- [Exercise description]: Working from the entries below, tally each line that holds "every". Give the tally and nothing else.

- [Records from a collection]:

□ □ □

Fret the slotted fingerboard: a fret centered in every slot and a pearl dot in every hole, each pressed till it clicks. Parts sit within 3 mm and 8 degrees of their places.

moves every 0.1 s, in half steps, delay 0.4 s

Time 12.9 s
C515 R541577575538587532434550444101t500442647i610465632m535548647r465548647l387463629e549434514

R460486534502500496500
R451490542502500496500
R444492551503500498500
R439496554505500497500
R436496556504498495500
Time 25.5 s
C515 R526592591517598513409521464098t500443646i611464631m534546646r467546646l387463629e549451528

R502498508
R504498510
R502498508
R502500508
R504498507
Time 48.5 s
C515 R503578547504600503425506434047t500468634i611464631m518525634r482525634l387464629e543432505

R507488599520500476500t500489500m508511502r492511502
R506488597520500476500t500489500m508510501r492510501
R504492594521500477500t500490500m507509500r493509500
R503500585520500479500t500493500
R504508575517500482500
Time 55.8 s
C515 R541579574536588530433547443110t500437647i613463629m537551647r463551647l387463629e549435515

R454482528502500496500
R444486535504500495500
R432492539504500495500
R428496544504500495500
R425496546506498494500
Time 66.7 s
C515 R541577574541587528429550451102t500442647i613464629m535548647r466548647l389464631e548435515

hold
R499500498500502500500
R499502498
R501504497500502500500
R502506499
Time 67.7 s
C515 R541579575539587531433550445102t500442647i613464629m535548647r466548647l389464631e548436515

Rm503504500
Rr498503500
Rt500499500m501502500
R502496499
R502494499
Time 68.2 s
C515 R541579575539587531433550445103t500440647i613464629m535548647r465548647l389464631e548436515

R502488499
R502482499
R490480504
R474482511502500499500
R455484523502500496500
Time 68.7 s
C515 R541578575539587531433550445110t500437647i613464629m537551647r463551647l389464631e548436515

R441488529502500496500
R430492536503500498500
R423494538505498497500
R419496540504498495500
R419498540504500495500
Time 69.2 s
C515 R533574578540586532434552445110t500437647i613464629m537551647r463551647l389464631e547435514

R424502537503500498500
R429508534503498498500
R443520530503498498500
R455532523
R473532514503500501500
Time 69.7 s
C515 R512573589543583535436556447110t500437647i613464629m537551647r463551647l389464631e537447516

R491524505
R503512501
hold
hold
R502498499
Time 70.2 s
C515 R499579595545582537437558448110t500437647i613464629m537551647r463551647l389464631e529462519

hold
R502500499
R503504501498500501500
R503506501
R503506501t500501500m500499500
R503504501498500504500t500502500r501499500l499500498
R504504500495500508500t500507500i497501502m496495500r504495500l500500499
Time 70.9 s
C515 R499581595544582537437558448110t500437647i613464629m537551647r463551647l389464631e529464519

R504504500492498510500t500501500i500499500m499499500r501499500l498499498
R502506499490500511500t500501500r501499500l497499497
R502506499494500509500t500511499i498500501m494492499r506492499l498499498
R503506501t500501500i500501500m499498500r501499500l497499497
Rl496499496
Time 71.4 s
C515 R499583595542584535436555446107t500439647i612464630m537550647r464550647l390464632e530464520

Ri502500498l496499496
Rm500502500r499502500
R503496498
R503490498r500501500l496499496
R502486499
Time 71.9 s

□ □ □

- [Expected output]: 2